Combinatorial Co-Sputtering of Mg-Bi-O Thin Films: Structural Evolution and Tunable Optoelectronic Properties

Abstract

Binary and ternary metal oxides offer diverse functionalities, enabling their use in photovoltaics, transparent conductors, water-splitting catalysts, and topological insulators. Despite this potential, many novel oxide systems remain underexplored for thin film solar energy applications. In this work, we present the first high-throughput investigation of magnesium bismuth oxide (Mg_xBi_yO_z) thin films using combinatorial co-sputtering across a wide compositional space.
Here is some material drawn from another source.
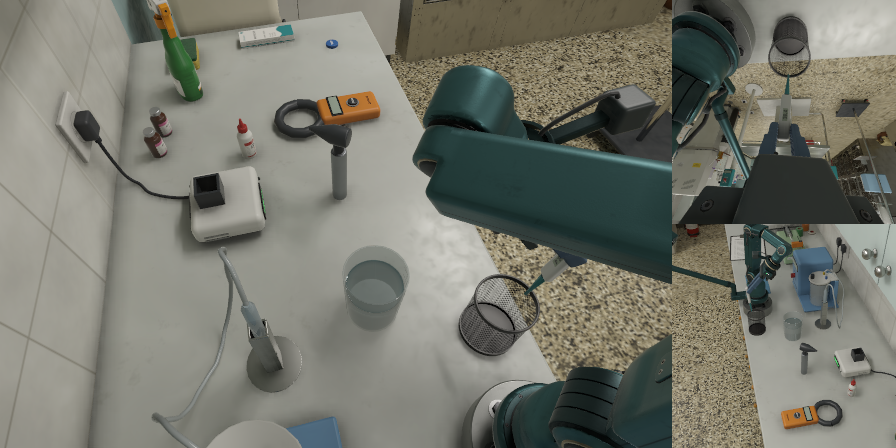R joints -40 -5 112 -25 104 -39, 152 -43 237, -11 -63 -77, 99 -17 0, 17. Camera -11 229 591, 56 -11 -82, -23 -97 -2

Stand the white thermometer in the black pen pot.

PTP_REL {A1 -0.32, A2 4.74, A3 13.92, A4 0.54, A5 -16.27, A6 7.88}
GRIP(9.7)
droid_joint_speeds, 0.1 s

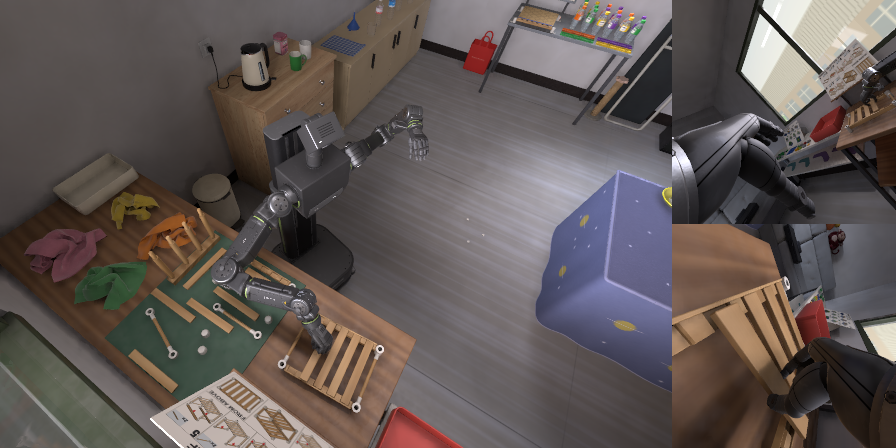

An integrated characterization workflow combining synchrotron-based grazing-incidence wide-angle X-ray scattering (GIWAXS) and spectroscopic ellipsometry is employed to systematically map their structural and optical properties. The as-deposited films are predominantly amorphous, with post-deposition annealing up to 450 °C revealing a strong correlation between Mg content and crystallization behavior. These structural transitions directly influence the optical properties, with absorption coefficients and band gaps adjustable between 1.7 and 2.3 eV. This study establishes Mg_xBi_yO_z thin films as a compositionally versatile and optically tunable material system, and demonstrates the potential of combinatorial co-sputtering workflows to accelerate discovery and optimization in complex thin films.